Um grupo de extrema-direita vai realizar este sábado, no Porto, o terceiro congresso do movimento Reconquista, uma organização que defende ideias como a “remigração” — a expulsão forçada de imigrantes — e a teoria conspirativa da “grande substituição”. O encontro vai decorrer no auditório Francisco de Assis, espaço anexo ao Colégio Luso-Francês, e deverá reunir várias figuras da denominada “alt right” europeia e americana, indicou esta sexta-feira o ‘Expresso’.
De acordo com o jornal semanário, o grupo preencheu um formulário para alugar o auditório sob o pretexto de organizar um “evento cultural”. No entanto, trata-se de uma conferência de cariz ideológico que contará com oradores vindos dos EUA, Alemanha, Reino Unido, Irlanda e França. Entre os portugueses está António de Sousa Lara, antigo deputado e subsecretário de Estado da Cultura nos Governos de Cavaco Silva, que ficou conhecido por ter vetado a candidatura de “O Evangelho segundo Jesus Cristo”, de José Saramago, a um prémio europeu.
Gestão do auditório mantém evento “por contrato”
O coordenador do auditório Francisco de Assis, Nuno Santos, afirmou ao ‘Expresso’ que não irá cancelar o evento “devido ao contrato assinado com o cliente”, sublinhando que tem “obrigações” a cumprir. O responsável garantiu que o congresso decorrerá “à porta fechada” e apenas para quem possuir bilhete.
Nuno Santos afastou qualquer ligação ao colégio, frisando que “a gestão de rentabilização do espaço é própria do auditório” e que “toda a programação é da responsabilidade do cliente”. “Não temos qualquer filiação ou ligação com essa organização. Estamos num país livre e estamos só a rentabilizar o espaço”, disse, acrescentando que só soube quem estava por detrás do evento “há cerca de uma semana”.
Fonte da administração do Colégio Luso-Francês confirmou que o auditório, embora construído pela escola, “é explorado à parte e tem funcionamento autónomo”. Quando os responsáveis perceberam que se tratava de um grupo extremista, “já não havia possibilidade de voltar atrás”, explicou a mesma fonte.
Segundo o site do colégio, o auditório Francisco de Assis tem capacidade para 339 pessoas, palco de 140 metros quadrados e foyer com 228 metros quadrados, acolhendo “todo o tipo de eventos socioculturais, artísticos e académicos”.
Líder do movimento é arguido por crimes de ódio
O congresso é organizado por Afonso Gonçalves, influencer digital e dirigente do Reconquista, conhecido por publicar vídeos com mensagens racistas e misóginas. Gonçalves foi constituído arguido em novembro de 2024, suspeito de crimes de ódio e discriminação.

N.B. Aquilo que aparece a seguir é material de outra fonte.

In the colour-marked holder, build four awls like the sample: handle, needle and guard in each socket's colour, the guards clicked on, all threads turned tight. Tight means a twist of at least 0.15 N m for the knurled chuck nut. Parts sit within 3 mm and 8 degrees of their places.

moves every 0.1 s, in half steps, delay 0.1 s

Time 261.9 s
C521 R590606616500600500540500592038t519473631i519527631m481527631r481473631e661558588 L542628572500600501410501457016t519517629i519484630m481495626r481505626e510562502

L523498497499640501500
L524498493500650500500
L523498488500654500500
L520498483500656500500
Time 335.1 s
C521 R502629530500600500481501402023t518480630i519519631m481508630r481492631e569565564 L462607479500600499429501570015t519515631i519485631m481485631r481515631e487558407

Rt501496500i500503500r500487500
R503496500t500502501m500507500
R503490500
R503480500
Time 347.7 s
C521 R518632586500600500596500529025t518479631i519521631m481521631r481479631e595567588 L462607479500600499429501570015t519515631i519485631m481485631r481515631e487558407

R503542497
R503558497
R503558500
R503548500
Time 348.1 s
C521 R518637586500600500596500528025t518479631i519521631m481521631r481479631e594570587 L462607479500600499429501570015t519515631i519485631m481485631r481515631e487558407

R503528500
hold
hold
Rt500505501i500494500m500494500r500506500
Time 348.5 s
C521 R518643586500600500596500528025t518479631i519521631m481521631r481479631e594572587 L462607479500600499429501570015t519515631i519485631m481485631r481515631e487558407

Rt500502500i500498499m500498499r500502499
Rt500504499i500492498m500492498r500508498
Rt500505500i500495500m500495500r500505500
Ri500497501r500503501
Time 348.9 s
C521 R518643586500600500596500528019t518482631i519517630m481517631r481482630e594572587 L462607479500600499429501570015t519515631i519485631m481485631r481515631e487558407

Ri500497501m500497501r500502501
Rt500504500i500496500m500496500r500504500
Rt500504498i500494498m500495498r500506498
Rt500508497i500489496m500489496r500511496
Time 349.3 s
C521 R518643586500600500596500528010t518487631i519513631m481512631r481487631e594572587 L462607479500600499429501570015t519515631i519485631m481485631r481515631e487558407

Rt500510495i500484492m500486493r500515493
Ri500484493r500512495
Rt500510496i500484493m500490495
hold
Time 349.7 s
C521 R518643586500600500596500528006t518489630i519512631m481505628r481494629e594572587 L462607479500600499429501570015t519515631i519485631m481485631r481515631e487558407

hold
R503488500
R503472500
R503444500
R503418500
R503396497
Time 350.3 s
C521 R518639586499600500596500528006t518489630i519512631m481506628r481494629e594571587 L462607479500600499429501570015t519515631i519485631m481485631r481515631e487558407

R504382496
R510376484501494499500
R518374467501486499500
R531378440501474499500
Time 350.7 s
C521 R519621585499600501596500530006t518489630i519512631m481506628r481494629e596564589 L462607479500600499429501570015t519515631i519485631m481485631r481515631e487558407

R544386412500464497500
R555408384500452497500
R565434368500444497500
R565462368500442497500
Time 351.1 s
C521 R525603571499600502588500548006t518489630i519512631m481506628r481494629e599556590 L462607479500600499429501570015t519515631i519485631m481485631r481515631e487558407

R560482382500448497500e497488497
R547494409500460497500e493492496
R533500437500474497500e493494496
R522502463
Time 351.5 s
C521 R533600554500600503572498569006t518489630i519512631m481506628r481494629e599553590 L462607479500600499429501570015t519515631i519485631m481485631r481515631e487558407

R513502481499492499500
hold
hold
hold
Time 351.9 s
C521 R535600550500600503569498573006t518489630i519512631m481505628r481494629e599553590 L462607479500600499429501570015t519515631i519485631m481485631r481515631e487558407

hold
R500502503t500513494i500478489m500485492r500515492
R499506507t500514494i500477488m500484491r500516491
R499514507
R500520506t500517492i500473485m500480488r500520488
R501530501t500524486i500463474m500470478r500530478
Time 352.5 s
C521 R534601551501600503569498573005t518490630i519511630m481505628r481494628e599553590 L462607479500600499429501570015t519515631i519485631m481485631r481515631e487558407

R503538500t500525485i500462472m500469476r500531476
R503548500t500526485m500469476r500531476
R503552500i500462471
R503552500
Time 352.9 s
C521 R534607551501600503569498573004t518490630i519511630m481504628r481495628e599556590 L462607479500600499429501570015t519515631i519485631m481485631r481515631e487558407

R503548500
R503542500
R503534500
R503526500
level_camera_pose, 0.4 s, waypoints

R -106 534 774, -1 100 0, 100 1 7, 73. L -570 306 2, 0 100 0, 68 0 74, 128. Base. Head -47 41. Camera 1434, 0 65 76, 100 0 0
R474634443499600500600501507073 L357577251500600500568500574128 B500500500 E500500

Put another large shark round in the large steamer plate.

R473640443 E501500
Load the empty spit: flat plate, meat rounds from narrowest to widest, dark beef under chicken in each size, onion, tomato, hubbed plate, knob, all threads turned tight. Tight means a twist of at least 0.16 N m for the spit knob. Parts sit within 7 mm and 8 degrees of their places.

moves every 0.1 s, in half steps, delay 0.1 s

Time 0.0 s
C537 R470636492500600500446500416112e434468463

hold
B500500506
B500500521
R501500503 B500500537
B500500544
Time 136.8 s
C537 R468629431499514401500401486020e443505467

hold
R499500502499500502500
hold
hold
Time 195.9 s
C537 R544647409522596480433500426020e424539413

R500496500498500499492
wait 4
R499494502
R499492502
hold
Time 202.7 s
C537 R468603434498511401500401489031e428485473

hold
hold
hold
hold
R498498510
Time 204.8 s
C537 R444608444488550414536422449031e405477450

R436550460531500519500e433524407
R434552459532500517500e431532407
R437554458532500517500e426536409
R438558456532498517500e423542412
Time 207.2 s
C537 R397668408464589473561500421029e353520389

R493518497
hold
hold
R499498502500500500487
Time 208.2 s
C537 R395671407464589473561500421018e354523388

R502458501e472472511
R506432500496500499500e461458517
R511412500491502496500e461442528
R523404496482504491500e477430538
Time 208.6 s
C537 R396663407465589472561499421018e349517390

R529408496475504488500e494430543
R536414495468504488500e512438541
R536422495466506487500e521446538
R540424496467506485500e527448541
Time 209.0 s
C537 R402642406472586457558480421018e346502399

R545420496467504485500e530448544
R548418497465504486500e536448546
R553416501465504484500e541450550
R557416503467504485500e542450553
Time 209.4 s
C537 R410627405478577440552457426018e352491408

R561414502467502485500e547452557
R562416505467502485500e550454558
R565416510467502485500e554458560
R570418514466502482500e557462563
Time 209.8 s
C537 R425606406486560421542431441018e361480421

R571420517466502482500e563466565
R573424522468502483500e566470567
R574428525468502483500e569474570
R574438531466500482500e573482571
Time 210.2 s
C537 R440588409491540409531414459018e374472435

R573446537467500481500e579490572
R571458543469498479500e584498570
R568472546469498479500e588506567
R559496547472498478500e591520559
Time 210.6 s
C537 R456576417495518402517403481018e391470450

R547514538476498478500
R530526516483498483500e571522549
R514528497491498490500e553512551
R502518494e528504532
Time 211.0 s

Num dos casos investigados pelo Ministério Público, o líder do movimento filmou-se dentro de uma mesquita no Norte do país, lendo passagens do Corão e afirmando que “Portugal está a financiar a sua própria destruição”. As declarações geraram alarme social.
Desde então, Afonso Gonçalves já foi detido em várias ocasiões: em abril, por ameaças a imigrantes junto à AIMA, em Lisboa, e em junho, junto a um templo Sikh, em Odivelas. Em março, foi expulso de uma reunião da Assembleia Municipal de Lisboa após fazer um discurso considerado injurioso. Elementos do Reconquista têm ainda invadido marchas LGBTQ+, manifestações e eventos públicos, incluindo celebrações do 25 de Abril.
Grupo já tinha enganado autarquia em Lisboa
O Reconquista, anotou o semanário, usou um estratagema idêntico no ano passado para conseguir realizar o seu segundo congresso, no Fórum Lisboa — sede da Assembleia Municipal. Na altura, o espaço foi cedido depois de o grupo se apresentar como “um coletivo de jovens” e de descrever o encontro como uma “conferência cultural sobre modernidade e coletivismo”.
Os responsáveis municipais só perceberam a verdadeira natureza do evento quando o congresso já estava a decorrer. Gonte camarária explicou que o nome “Reconquista” não levantou suspeitas, por ser também o título de um jornal regional. A autarquia acabou por autorizar o aluguer com base na descrição vaga enviada por email, permitindo a realização do encontro, que reuniu cerca de uma centena de participantes.
O III Congresso Reconquista está anunciado para este sábado, num local que a organização promete revelar apenas a quem comprar bilhete. A Polícia Municipal do Porto confirmou ter recebido uma denúncia sobre a realização do evento, mas até ao momento não há indicação de medidas adicionais para travar a conferência.